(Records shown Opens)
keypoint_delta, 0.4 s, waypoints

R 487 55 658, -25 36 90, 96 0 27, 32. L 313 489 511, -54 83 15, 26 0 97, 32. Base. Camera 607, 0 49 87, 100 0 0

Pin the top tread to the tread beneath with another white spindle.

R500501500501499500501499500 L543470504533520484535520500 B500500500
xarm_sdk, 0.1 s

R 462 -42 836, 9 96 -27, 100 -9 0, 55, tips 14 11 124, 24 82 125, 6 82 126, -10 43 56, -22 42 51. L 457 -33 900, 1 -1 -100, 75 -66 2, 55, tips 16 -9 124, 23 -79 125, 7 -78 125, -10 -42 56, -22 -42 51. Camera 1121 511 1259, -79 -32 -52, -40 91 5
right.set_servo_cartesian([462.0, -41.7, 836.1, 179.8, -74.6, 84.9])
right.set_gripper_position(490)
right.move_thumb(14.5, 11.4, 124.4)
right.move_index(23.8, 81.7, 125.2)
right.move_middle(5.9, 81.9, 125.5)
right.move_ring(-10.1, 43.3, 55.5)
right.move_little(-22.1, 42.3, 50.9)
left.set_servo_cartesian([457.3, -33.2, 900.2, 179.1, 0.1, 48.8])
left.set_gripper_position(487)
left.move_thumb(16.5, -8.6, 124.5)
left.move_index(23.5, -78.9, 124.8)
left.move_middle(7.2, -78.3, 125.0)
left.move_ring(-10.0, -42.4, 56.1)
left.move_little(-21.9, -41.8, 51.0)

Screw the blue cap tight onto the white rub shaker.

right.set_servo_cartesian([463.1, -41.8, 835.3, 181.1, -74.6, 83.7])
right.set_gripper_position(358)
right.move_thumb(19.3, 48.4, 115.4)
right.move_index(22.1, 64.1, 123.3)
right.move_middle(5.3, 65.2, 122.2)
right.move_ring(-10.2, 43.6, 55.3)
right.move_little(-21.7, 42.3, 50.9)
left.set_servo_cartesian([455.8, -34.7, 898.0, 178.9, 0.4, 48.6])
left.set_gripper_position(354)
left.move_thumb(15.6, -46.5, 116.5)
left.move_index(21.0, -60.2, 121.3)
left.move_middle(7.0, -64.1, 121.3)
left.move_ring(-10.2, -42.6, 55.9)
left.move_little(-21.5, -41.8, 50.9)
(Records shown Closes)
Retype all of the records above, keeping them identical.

keypoint_delta, 0.4 s, waypoints

R 487 55 658, -25 36 90, 96 0 27, 32. L 313 489 511, -54 83 15, 26 0 97, 32. Base. Camera 607, 0 49 87, 100 0 0

Pin the top tread to the tread beneath with another white spindle.

R500501500501499500501499500 L543470504533520484535520500 B500500500
xarm_sdk, 0.1 s

R 462 -42 836, 9 96 -27, 100 -9 0, 55, tips 14 11 124, 24 82 125, 6 82 126, -10 43 56, -22 42 51. L 457 -33 900, 1 -1 -100, 75 -66 2, 55, tips 16 -9 124, 23 -79 125, 7 -78 125, -10 -42 56, -22 -42 51. Camera 1121 511 1259, -79 -32 -52, -40 91 5
right.set_servo_cartesian([462.0, -41.7, 836.1, 179.8, -74.6, 84.9])
right.set_gripper_position(490)
right.move_thumb(14.5, 11.4, 124.4)
right.move_index(23.8, 81.7, 125.2)
right.move_middle(5.9, 81.9, 125.5)
right.move_ring(-10.1, 43.3, 55.5)
right.move_little(-22.1, 42.3, 50.9)
left.set_servo_cartesian([457.3, -33.2, 900.2, 179.1, 0.1, 48.8])
left.set_gripper_position(487)
left.move_thumb(16.5, -8.6, 124.5)
left.move_index(23.5, -78.9, 124.8)
left.move_middle(7.2, -78.3, 125.0)
left.move_ring(-10.0, -42.4, 56.1)
left.move_little(-21.9, -41.8, 51.0)

Screw the blue cap tight onto the white rub shaker.

right.set_servo_cartesian([463.1, -41.8, 835.3, 181.1, -74.6, 83.7])
right.set_gripper_position(358)
right.move_thumb(19.3, 48.4, 115.4)
right.move_index(22.1, 64.1, 123.3)
right.move_middle(5.3, 65.2, 122.2)
right.move_ring(-10.2, 43.6, 55.3)
right.move_little(-21.7, 42.3, 50.9)
left.set_servo_cartesian([455.8, -34.7, 898.0, 178.9, 0.4, 48.6])
left.set_gripper_position(354)
left.move_thumb(15.6, -46.5, 116.5)
left.move_index(21.0, -60.2, 121.3)
left.move_middle(7.0, -64.1, 121.3)
left.move_ring(-10.2, -42.6, 55.9)
left.move_little(-21.5, -41.8, 50.9)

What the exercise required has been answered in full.